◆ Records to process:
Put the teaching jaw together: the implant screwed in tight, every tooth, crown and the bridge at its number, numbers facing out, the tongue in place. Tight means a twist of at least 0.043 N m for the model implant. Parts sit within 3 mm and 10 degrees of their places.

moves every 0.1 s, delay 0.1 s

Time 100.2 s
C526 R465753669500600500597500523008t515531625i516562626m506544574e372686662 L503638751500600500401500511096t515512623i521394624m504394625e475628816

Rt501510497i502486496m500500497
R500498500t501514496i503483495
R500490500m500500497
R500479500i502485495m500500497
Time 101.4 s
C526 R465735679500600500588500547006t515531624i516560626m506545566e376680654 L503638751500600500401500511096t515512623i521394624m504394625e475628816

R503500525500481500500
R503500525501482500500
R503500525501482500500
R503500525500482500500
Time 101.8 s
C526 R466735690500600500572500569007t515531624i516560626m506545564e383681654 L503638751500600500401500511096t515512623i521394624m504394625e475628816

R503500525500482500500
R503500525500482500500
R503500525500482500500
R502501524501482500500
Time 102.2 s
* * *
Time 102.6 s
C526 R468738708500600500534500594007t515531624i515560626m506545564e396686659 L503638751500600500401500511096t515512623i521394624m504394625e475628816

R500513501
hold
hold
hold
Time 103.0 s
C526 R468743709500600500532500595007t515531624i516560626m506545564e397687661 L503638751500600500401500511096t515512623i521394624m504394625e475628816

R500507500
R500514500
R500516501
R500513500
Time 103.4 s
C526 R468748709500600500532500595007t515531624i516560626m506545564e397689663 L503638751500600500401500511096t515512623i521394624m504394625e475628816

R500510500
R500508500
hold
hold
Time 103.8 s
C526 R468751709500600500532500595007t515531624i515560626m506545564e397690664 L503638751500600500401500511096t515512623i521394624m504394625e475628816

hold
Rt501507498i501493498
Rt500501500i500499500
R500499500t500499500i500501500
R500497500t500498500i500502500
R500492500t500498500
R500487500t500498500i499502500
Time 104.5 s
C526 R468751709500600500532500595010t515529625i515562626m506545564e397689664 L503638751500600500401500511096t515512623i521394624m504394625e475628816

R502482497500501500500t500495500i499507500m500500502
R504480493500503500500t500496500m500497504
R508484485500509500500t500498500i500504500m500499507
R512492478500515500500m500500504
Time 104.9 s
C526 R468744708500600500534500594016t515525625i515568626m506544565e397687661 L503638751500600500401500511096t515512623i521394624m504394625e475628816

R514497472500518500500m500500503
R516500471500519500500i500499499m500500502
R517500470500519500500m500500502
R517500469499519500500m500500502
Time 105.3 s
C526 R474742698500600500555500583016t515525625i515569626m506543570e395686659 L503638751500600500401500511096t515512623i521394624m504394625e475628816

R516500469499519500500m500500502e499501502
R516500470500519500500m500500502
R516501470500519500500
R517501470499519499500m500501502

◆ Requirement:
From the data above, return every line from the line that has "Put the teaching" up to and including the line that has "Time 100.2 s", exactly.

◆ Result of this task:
Put the teaching jaw together: the implant screwed in tight, every tooth, crown and the bridge at its number, numbers facing out, the tongue in place. Tight means a twist of at least 0.043 N m for the model implant. Parts sit within 3 mm and 10 degrees of their places.

moves every 0.1 s, delay 0.1 s

Time 100.2 s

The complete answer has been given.